Restaurant staff often work difficult hours and may be prone to substance use problems; they also approach work with a “work hard” mentality. Many workers don't ask for help or don't always consider mental self-care important; and restaurant culture has not historically prioritized it or seen it as something that employees should deal with in their spare time. Working in the restaurant industry can be hard and stressful work. The hours can be long and the work can be exhausting.
During busy meal periods, you may feel a lot of pressure to prepare meals quickly without sacrificing quality. Sometimes, your breaks may be postponed due to the onslaught of customers. Bonanno said these jobs offer competitive salaries and good health insurance, but the mental health benefits aren't very good. A new study that analyzes the most stressful jobs in the world states that being a waiter inside a restaurant can be more stressful than working as a doctor or architect.
A third of restaurants received requests for mental health services or resources from employees last year. The Colorado Restaurant Association recently conducted a survey and a spokesperson said that more than 80% of its members reported an increase in staff stress levels over the past year. Customers at the Asian-fusion restaurant in Richmond, Virginia, where 18-year-old Kat Combs works, are generally pleasant, she said. Denise Mickelsen, spokesperson for the Colorado restaurant association, said she is unaware that other restaurants or groups hire a full-time employee dedicated to health and wellness.

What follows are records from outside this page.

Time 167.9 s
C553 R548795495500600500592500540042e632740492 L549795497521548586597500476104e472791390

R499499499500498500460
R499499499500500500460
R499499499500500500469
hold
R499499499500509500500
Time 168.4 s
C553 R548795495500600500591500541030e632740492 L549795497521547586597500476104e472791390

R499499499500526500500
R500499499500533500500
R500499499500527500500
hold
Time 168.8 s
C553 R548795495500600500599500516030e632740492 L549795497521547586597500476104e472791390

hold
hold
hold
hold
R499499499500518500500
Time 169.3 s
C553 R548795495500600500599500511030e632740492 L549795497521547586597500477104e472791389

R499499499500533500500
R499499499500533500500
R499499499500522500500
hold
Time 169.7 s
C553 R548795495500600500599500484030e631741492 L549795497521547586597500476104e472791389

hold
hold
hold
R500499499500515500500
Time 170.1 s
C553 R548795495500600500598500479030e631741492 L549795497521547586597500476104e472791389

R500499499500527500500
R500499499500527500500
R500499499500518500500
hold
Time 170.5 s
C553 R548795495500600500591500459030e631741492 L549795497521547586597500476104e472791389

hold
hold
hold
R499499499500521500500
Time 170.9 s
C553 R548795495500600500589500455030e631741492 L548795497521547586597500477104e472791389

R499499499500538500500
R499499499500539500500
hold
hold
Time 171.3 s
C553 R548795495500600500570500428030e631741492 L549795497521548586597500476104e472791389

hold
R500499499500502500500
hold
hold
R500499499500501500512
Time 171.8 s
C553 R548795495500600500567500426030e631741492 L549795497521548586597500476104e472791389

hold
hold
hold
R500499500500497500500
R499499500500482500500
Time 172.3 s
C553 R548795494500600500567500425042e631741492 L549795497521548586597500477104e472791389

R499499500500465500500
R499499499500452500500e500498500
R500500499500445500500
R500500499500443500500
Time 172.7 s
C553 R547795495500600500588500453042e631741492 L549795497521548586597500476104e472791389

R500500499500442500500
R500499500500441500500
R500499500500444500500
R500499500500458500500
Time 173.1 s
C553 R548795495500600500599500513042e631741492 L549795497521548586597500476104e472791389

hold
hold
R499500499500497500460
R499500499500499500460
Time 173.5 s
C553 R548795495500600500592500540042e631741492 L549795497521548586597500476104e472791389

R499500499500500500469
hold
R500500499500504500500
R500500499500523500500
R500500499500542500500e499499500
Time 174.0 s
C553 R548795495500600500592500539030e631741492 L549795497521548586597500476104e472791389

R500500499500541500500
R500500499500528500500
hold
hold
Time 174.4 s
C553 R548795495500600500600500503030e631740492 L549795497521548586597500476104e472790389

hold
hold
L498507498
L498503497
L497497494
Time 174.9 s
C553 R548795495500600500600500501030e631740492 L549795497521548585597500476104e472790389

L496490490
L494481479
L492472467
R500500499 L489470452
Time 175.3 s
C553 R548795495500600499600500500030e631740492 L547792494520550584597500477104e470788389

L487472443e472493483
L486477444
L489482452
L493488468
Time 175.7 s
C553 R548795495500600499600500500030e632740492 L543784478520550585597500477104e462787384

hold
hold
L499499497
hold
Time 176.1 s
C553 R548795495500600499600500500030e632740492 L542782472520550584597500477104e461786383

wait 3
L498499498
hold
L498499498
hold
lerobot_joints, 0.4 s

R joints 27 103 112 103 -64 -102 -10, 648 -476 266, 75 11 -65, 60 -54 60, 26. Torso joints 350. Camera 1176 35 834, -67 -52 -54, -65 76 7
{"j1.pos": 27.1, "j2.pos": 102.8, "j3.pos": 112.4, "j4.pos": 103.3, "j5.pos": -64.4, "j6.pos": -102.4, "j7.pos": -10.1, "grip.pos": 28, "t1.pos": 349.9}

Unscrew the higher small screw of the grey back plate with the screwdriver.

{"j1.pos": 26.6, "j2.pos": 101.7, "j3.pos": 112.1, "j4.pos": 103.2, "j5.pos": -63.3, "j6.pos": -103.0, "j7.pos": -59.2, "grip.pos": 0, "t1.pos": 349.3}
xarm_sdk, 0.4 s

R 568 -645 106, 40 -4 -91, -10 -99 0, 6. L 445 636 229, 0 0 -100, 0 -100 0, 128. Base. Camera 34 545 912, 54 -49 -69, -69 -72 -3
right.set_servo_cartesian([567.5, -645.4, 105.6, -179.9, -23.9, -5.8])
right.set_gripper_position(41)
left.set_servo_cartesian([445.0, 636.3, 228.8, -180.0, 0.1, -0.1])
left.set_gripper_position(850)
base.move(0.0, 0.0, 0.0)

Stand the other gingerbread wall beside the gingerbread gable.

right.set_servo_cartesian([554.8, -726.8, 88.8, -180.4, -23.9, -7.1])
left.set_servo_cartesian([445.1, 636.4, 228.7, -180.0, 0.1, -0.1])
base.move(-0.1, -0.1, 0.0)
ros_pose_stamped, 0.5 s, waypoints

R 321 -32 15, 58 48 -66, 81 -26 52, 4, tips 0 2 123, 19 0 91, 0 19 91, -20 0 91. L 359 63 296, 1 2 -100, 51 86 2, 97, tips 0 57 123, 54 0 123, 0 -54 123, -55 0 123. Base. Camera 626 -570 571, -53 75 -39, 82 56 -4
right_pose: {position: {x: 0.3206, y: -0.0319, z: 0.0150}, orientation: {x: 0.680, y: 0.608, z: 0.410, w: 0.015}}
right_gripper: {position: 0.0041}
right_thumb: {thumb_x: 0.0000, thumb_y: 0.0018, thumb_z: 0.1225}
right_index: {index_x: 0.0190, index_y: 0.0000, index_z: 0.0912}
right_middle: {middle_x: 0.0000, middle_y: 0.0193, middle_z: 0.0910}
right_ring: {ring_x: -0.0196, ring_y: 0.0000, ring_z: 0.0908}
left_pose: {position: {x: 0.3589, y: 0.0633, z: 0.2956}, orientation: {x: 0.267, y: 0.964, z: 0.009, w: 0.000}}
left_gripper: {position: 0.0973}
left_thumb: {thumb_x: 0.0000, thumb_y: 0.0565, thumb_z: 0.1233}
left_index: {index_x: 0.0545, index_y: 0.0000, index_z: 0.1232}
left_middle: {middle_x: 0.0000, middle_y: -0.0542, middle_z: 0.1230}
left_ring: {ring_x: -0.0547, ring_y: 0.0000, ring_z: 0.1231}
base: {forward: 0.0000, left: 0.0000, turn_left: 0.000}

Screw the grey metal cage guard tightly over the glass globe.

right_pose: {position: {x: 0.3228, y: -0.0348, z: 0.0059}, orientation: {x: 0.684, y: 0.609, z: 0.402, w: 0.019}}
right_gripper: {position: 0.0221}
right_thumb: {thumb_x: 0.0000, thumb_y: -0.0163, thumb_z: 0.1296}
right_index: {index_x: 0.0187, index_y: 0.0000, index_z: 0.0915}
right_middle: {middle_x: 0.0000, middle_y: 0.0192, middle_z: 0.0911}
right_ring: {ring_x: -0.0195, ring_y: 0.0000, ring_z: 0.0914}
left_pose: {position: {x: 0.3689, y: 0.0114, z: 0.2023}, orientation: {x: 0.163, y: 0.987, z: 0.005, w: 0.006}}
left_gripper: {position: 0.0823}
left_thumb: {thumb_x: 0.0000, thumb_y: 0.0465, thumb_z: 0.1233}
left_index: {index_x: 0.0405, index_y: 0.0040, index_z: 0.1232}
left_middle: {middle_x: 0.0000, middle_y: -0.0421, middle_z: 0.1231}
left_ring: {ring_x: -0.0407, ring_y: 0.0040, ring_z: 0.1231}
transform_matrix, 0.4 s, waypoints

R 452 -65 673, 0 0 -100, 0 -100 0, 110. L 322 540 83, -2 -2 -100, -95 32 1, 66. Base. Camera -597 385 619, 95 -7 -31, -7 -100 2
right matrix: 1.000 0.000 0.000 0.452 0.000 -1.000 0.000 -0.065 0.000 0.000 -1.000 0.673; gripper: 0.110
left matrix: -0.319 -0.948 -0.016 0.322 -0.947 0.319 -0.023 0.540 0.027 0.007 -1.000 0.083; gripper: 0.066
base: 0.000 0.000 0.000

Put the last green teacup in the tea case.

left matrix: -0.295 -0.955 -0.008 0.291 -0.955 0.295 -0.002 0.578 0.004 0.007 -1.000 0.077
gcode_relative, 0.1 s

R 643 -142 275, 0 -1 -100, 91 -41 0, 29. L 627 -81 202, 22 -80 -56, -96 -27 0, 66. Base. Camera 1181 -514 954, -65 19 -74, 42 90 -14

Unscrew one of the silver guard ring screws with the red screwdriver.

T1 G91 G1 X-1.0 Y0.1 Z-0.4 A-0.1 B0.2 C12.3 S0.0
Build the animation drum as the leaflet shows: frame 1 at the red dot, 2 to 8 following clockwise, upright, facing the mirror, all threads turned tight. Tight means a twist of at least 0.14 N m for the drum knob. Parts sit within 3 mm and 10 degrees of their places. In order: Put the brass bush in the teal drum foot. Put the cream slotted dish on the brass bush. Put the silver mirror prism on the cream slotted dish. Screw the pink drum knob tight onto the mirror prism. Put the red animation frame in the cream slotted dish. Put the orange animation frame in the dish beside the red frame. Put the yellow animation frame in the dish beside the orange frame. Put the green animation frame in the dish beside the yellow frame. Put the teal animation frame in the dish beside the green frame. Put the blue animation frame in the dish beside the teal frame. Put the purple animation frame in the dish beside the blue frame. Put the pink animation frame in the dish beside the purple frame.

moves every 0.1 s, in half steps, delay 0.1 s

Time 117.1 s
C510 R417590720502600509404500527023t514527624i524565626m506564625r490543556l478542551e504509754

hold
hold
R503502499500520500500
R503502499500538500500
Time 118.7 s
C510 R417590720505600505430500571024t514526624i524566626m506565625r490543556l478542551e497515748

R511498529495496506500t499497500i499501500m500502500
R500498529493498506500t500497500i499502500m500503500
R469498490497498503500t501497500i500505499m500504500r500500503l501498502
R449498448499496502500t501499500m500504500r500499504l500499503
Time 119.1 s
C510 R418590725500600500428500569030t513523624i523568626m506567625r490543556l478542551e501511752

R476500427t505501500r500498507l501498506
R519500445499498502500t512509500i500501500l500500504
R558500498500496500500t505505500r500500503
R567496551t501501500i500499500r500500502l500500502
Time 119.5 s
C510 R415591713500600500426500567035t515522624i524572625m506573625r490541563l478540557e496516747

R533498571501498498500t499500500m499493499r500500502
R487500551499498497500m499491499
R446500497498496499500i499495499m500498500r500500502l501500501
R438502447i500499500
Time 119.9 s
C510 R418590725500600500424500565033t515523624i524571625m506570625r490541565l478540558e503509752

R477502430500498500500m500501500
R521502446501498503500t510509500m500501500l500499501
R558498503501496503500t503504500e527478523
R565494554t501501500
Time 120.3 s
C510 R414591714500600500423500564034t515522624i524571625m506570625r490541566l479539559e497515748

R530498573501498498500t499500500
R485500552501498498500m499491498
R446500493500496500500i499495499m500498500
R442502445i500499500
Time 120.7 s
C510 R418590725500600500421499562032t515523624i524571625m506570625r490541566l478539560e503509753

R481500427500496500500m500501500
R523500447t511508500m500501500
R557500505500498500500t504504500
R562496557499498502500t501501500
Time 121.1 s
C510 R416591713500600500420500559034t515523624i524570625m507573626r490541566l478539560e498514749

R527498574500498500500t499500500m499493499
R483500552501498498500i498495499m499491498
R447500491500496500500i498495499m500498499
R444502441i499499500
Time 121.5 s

If you currently have a job you don't enjoy and have tried to make it more enjoyable without success, consider looking for another job. The death by suicide of the charismatic Bourdain, a celebrity chef and television star who was openly struggling with addiction and mental health problems, resonated with many restaurant workers. Last year, it decided to require customers at the 10 restaurants to show proof of vaccination on the door. The death by suicide of the charismatic Bourdain, a celebrity chef who was openly fighting addiction and mental illness, resonated with many restaurant workers.
Bonanno says these jobs offer competitive salaries and good health insurance, but the mental health benefits aren't very good. For a waiter who recently quit his job at a restaurant in Allston, much of the stress came from weighing the cost of tolerating harassment versus the need to earn a living. The report's argument suggests that changes in the way certain jobs are structured could reduce these risks, for example, giving staff better control over their work, giving them more decision-making, or some flexibility in the way they structure shifts would restore a sense of empowerment, that is, key to reduce the work stress they feel. He had previously worked individually with clients and in community mental health, but took the opportunity to help create an entirely new profession within the restaurant world.